Health & Medicine - Posted by Gregory Filiano-Stony Brook on Tuesday, January 15, 2013 12:23 - 0 Comments
Shot of contrast makes brain tumors glow
STONY BROOK (US) — A new contrast agent can cause brain tumors to glow, potentially leading to more precise surgery.
The contrast adheres to a molecular marker of medulloblastoma, a form of brain cancer, and can be seen by a high-powered optical microscope system, according to a research paper published as a cover story in the December issue of Translational Oncology.
Straight from the Source
Researchers discovered that using the contrast agent in conjunction with laser-scanning 3D microscopy caused tumors to “glow” with fluorescence at each of the tumor margins. The process enabled the research team to define tumor margins, including residual tumor cells, which could have significant implications for surgical treatment.
The current gold standard for assessing malignancy is biopsy samples.

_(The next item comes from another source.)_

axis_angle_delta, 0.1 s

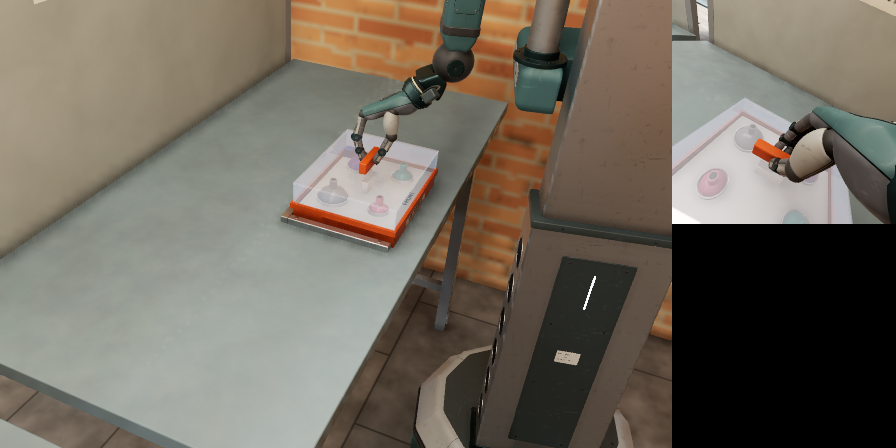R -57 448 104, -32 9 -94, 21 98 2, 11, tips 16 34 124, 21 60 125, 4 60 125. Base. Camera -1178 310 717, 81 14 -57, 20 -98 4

However, this is rarely performed at the tumor margins during resection because of the time required for frozen sections to be prepared and interpreted by a pathologist.

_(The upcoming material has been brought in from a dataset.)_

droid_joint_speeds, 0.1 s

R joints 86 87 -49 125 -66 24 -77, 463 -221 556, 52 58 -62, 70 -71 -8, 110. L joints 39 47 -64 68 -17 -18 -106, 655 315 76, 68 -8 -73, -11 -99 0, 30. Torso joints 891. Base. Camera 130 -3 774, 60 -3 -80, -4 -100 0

“There is a great need for a noninvasive method to rapidly and accurately visualize residual malignancy to assist surgeons during the tumor resection process, and we think that our research results provides a foundation and approach toward that ultimate goal,” says Jonathan T.C. Liu, assistant professor of biomedical engineering at Stony Brook University and the study’s principal investigator.
“We are also developing miniature microscopes, essentially hand-held devices with the same capability for three-dimensional imaging, which are designed to be an intraoperative guidance for neurosurgery,” Liu says.
The team is also working to develop a miniature hand-held confocal microscope for early detection of oral cancers. They believe that microscopy combined with targeted contrast agents could potentially complement current image-guided surgery approaches, such as those with MRI or CT, for resection of brain tumors and other forms of cancer.